If he succeeds in this, Soon-Shiong will be able to patent and sell a game-changing therapy for a disease that impacts tens of millions of people each year. This would enrich Soon-Shiong beyond imagination. But it would also establish his name among the pantheon of great scientist innovators like Jonas Salk and Louis Pasteur.
To achieve this, however, Soon-Shiong needs capital. While his personal fortune remains in the billions, his business fortunes have taken a less-than-rosy turn. NantHealth, a healthcare subsidiary under Soon-Shiong’s holding company NantWorks, saw its market cap plunge from a high of around $2 billion in 2016 to $3,250 today — a 99.9% drop in value.
On top of this, as Soon-Shiong himself has admitted, the Los Angeles Times is a massive financial burden, with losses from last year alone totaling somewhere between $30 and $40 million. Soon-Shiong has previously stated that he’s invested “hundreds of millions of dollars, approaching a billion dollars” to keep the LA Times going.
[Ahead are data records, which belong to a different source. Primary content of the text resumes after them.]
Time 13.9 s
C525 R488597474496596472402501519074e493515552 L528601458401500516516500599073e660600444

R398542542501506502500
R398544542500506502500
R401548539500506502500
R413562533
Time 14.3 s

Capitalizing on the COVID vaccine opportunity depends on Soon-Shiong’s ability to win federal contracts and secure export licenses — including for equipment like the bioreactors located in his American facilities that are required in his South African plant. Those decisions will now be made by a figure that Soon-Shiong’s paper had once attacked as uninformed, misguided and barely short of medically evil: Bobby Kennedy.
This explains Soon-Shiong’s recent podcast appearance. But what’s happening at the Los Angeles Times is bigger than that.
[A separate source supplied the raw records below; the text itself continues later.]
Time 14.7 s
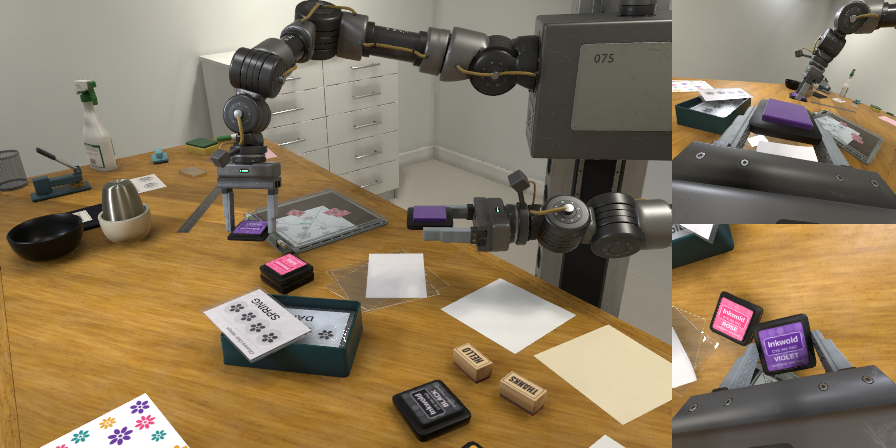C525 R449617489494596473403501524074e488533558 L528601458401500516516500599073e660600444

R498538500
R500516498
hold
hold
In October, Soon-Shiong stirred a major controversy in the media when he refused to allow the LA Times to endorse Kamala Harris for president, leading to the head of the paper’s opinion section to resign. In November, Soon-Shiong blocked an editorial by the LA Times arguing that Trump should not be able to fast-track cabinet confirmations, like that of RFK Jr. Soon-Shiong also pledged to add a “bias meter” to the newspaper’s website and launch a health podcast called Health Decoded.
All this has the ring of media trust-building — as it’s likely intended to. But in reality, it’s brand building. The LA Times is not only one of the country’s most left-wing newspapers, it’s also (as we’ve seen) been among the most strident on vaccine mandates. By flipping the editorial stance and cozying up to Kennedy, Soon-Shiong is creating an opportunity to transform the LA Times from a reputational liability into a point of leverage.
As owner of the sixth biggest US newspaper at his disposal, Soon-Shiong can play Big Pharma’s media game far more effectively than Pfizer and Johnson & Johnson, who are competing to advertise their products against valuable news content. Soon-Shiong is now both publisher and advertiser. The real lesson is that if you want to own the issue, first you need to own the media.